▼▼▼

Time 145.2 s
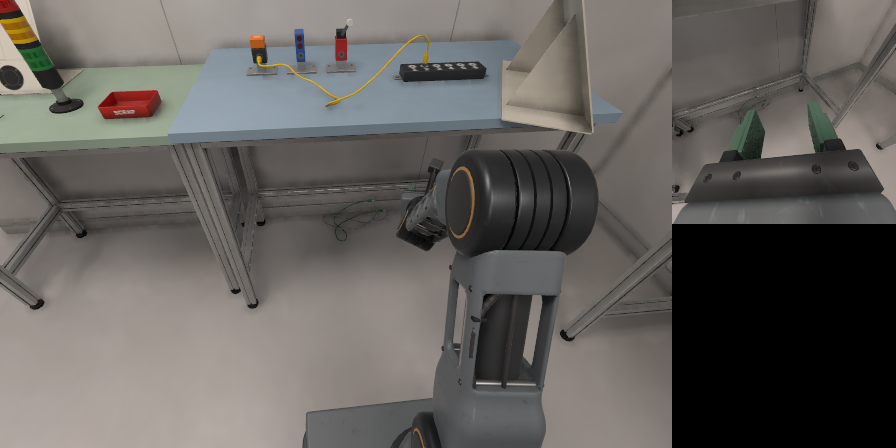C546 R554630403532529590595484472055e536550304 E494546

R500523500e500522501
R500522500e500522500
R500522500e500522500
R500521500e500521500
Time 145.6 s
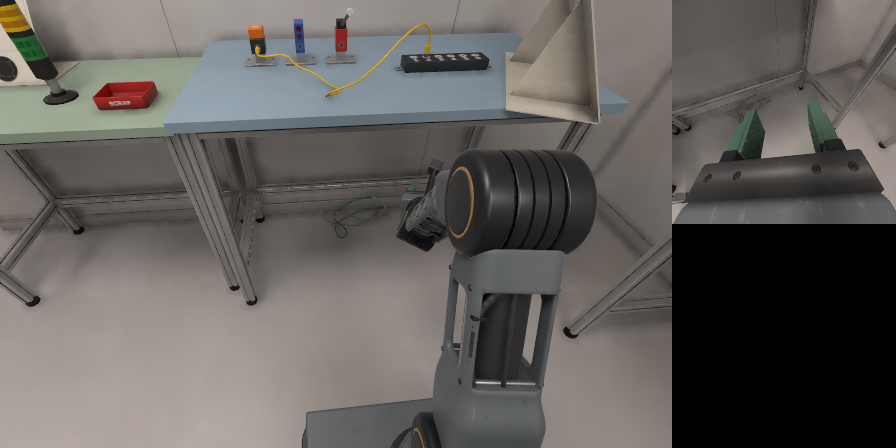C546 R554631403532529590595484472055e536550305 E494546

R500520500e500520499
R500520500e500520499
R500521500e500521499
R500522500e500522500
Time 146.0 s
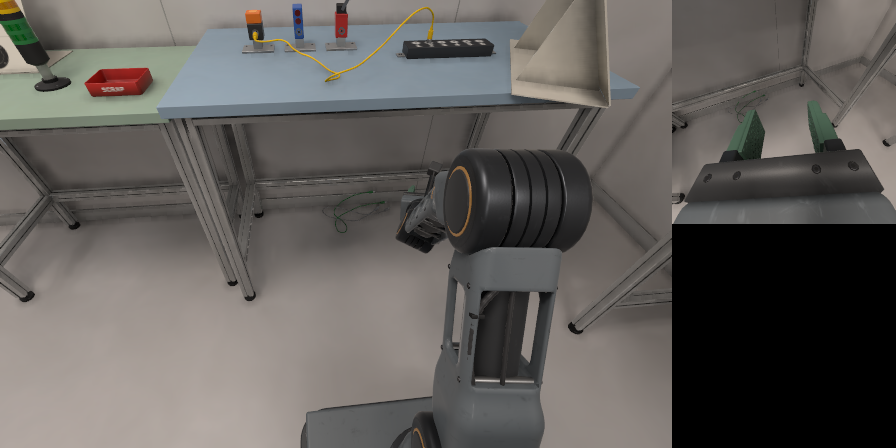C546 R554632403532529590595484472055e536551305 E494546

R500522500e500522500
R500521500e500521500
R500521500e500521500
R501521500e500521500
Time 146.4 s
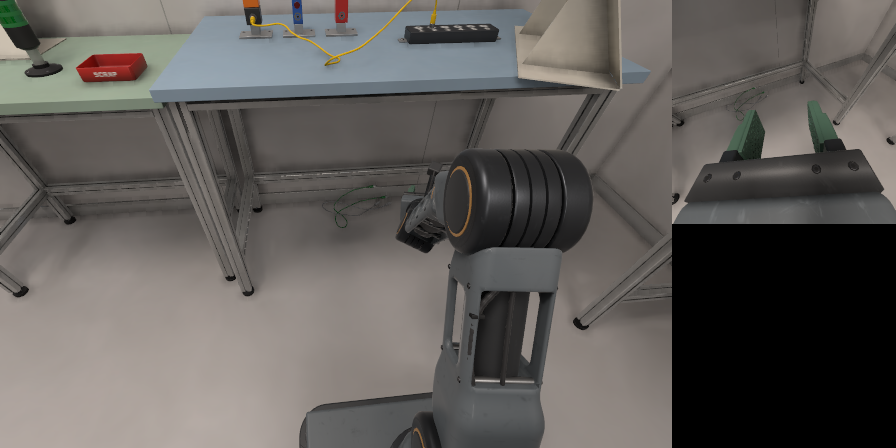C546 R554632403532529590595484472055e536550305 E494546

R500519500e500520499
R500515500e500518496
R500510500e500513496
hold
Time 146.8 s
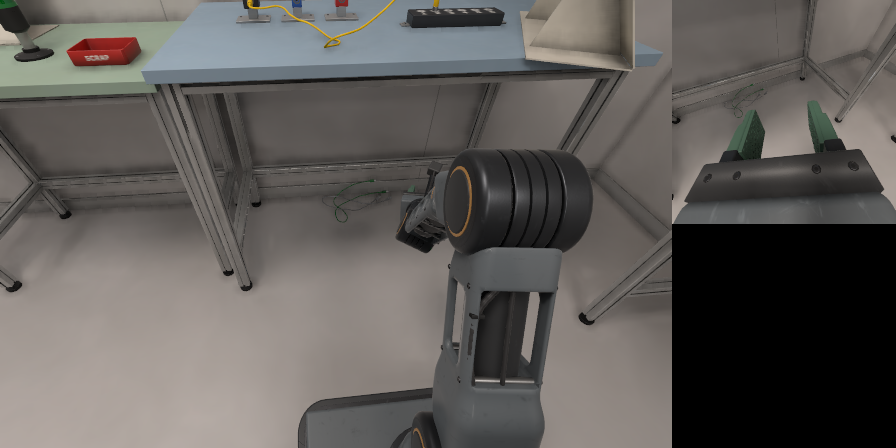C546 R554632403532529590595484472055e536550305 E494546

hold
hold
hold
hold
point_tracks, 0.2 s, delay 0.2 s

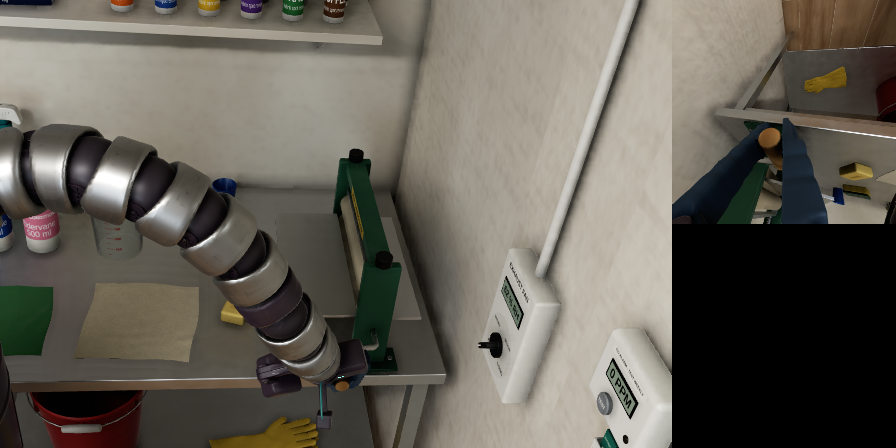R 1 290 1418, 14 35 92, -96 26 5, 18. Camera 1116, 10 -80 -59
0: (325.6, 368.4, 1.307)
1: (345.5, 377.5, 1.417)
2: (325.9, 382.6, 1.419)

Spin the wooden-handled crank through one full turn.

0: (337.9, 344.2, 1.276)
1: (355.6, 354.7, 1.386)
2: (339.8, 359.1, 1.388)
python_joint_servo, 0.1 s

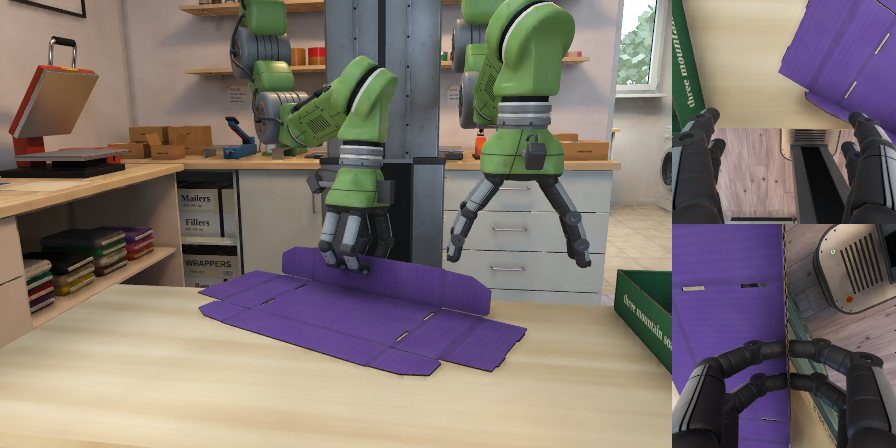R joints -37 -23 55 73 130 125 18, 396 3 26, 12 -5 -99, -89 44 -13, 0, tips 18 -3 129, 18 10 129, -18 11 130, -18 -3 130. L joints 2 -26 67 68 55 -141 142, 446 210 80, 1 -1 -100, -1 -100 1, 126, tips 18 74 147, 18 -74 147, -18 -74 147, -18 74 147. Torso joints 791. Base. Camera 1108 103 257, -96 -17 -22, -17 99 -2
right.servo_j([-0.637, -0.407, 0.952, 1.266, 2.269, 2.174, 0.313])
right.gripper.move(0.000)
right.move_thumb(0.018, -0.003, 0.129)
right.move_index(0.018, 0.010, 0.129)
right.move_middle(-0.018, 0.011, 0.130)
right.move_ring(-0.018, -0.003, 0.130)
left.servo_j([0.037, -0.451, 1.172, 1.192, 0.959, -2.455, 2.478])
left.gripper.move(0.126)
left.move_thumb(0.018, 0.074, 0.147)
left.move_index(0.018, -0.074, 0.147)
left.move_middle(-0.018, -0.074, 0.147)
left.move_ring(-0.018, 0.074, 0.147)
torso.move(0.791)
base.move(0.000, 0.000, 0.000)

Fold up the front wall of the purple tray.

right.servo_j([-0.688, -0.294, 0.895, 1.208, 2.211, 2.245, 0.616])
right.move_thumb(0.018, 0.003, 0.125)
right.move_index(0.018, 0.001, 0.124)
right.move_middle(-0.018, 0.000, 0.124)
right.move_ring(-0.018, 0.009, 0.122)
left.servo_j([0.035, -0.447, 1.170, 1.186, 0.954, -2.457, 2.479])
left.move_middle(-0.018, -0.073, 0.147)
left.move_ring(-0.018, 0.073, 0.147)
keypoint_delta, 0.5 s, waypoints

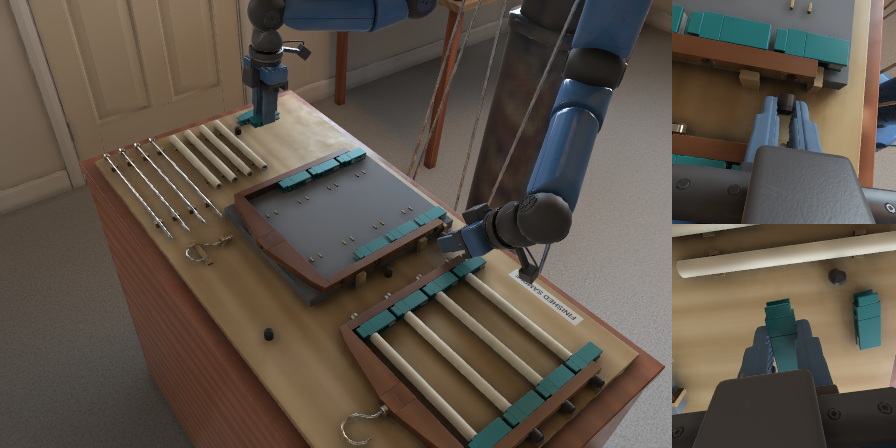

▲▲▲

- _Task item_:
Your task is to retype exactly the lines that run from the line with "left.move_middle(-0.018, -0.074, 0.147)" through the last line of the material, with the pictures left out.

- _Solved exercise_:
left.move_middle(-0.018, -0.074, 0.147)
left.move_ring(-0.018, 0.074, 0.147)
torso.move(0.791)
base.move(0.000, 0.000, 0.000)

Fold up the front wall of the purple tray.

right.servo_j([-0.688, -0.294, 0.895, 1.208, 2.211, 2.245, 0.616])
right.move_thumb(0.018, 0.003, 0.125)
right.move_index(0.018, 0.001, 0.124)
right.move_middle(-0.018, 0.000, 0.124)
right.move_ring(-0.018, 0.009, 0.122)
left.servo_j([0.035, -0.447, 1.170, 1.186, 0.954, -2.457, 2.479])
left.move_middle(-0.018, -0.073, 0.147)
left.move_ring(-0.018, 0.073, 0.147)
keypoint_delta, 0.5 s, waypoints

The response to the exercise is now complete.